Frequently Asked Questions
What are the potential risks associated with Tildacerfont Group?
"Tildacerfont Group's safety is rated a 2 by our team because it is still in Phase 2 trials. This suggests that while there is some data supporting its safety, there is no evidence yet of the medication's efficacy."
Will this experiment still be helpful for those above the age of 60?
"The age limit for participants in this study is 55 years old. As long as patients are over the age of 18, they may be eligible to enroll."
What are researchers hoping to discover through this study?
"The primary outcome of this study, which will be measured over the course of 24 weeks, is Change in GC dose at Week 24 according to the sponsor's report. Additionally, this trial will measure secondary outcomes such as weight loss (Absolute kg change in body weight), total cumulative HCe dose (Median total cumulative GC dose in HCe), and percent change in fat mass."
Are there any current openings for volunteers in this research project?
"Yes, the information available on clinicaltrials.gov indicates that this study is still looking for patients to enroll. The trial was originally posted on September 29th 2020 and updated as recently as September 1st 2022. In total, 41 different sites across the country are recruiting and a total of 90 participants are needed."
In how many different medical centers is this research project being organized and executed?
"Currently, patients are being enrolled at 42 different clinical sites, with 3 Spruce locations in Rhode island, Ohio, and Massachusetts."
What is the sample size of this research project?
"In order for this clinical trial to be completed, 90 individuals who match the pre-specified inclusion criteria are needed. These potential participants can come from locations such as Spruce Site in Providence, Rhode island and Spruce Biosciences Clinical Site in Columbus, Ohio."
How can I sign up for this clinical trial?

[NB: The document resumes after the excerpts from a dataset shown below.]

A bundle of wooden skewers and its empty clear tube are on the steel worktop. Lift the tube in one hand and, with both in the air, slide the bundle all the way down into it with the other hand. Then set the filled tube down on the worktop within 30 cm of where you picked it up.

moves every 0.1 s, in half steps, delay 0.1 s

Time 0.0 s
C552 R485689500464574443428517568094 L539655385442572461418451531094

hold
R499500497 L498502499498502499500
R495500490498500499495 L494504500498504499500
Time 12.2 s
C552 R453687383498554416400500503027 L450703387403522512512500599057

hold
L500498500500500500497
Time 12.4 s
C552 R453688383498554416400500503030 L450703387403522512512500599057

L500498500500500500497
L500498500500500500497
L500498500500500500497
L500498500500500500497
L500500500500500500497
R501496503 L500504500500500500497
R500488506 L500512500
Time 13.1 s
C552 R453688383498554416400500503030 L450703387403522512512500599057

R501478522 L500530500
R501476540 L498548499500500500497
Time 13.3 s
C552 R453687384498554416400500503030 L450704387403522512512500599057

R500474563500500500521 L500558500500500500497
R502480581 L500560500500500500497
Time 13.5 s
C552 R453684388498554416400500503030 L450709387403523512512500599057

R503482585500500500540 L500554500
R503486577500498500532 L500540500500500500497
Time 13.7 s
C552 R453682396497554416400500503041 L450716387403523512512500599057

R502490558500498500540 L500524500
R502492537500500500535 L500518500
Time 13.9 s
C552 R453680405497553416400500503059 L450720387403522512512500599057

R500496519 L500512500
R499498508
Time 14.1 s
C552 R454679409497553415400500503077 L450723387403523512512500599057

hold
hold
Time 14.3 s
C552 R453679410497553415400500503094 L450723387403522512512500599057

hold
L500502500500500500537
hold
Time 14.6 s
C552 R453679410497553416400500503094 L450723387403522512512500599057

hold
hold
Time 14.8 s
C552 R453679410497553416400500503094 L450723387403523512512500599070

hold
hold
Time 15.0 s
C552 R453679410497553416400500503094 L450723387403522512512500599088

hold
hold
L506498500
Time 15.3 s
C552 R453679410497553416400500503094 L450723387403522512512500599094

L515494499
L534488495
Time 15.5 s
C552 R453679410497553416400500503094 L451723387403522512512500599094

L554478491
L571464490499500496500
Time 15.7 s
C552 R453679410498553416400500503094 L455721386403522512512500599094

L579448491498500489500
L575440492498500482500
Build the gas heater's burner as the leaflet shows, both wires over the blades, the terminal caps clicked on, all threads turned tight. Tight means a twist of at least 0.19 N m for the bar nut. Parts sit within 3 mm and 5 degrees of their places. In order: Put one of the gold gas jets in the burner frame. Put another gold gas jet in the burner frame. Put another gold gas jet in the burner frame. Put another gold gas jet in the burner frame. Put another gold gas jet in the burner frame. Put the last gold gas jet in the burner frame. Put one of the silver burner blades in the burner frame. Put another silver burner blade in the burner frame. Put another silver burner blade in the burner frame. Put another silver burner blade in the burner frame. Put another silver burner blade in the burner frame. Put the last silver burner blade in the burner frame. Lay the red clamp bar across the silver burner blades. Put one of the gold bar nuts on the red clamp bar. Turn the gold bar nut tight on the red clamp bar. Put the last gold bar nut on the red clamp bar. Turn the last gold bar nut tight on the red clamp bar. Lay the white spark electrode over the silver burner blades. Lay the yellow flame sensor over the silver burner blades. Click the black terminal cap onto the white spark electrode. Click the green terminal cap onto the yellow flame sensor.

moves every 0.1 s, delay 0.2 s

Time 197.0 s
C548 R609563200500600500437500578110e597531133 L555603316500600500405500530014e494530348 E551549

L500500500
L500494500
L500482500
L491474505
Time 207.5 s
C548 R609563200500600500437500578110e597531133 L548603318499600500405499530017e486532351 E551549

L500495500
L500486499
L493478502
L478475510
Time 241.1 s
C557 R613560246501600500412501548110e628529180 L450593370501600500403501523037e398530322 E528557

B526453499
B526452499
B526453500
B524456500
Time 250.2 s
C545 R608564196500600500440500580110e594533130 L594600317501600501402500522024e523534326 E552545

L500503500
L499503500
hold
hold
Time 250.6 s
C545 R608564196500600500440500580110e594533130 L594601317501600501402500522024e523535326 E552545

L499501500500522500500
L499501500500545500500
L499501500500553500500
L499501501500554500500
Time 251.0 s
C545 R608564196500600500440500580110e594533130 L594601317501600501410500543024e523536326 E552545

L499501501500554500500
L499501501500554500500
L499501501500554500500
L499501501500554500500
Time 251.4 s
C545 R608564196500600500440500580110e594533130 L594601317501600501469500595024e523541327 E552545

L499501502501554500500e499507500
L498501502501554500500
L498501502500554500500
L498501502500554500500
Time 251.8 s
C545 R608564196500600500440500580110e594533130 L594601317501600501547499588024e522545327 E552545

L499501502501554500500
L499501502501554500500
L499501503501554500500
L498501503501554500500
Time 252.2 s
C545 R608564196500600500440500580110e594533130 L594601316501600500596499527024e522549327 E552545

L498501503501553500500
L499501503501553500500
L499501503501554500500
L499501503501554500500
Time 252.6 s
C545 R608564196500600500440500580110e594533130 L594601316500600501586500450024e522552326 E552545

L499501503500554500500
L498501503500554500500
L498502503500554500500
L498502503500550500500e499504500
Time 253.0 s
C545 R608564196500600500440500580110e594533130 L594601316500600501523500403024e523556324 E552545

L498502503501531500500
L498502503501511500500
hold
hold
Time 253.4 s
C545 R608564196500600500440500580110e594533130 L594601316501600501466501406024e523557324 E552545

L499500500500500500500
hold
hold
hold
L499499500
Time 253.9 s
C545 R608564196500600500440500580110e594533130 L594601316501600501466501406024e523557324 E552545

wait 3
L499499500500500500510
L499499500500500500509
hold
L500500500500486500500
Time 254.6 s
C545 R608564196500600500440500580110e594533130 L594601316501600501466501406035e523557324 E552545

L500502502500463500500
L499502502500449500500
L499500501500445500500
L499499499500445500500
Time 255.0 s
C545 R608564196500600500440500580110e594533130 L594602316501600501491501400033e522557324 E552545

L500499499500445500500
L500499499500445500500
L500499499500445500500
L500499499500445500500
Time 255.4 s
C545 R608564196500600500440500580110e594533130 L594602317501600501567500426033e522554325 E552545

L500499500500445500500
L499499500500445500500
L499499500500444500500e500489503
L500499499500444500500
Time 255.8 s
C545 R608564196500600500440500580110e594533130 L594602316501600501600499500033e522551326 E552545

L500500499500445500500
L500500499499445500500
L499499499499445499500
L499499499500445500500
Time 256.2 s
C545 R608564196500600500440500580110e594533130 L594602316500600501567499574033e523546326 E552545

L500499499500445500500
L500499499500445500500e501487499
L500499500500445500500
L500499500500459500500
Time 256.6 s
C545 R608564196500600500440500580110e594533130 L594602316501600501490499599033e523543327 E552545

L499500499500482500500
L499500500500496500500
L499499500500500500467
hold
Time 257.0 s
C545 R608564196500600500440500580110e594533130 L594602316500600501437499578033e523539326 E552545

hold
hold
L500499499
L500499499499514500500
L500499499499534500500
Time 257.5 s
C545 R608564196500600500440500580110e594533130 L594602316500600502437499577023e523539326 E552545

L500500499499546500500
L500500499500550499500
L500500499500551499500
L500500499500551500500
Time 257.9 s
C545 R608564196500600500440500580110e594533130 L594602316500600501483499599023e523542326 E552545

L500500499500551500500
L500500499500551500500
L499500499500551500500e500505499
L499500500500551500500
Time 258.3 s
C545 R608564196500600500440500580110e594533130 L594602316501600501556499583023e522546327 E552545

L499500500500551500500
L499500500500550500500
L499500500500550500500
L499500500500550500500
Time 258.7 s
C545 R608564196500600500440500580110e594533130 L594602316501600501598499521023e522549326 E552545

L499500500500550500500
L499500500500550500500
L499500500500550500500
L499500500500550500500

"This clinical trial is seeking 90 participants who have congenital adrenal hyperplasia, are between 18 and 55 years old, and meet the following additional criteria: a documented history of classic CAH due to 21-hydroxylase deficiency based on genetic mutation in CYP21A2 and/or documented elevated 17-OHP, currently receiving treatment with HC, HC acetate, prednisone, prednisolone, methylprednisolone (or a combination of the aforementioned GCs), been on a stable, supraphysiologic dose of GC replacement for ≥1 month before screening., For subjects with"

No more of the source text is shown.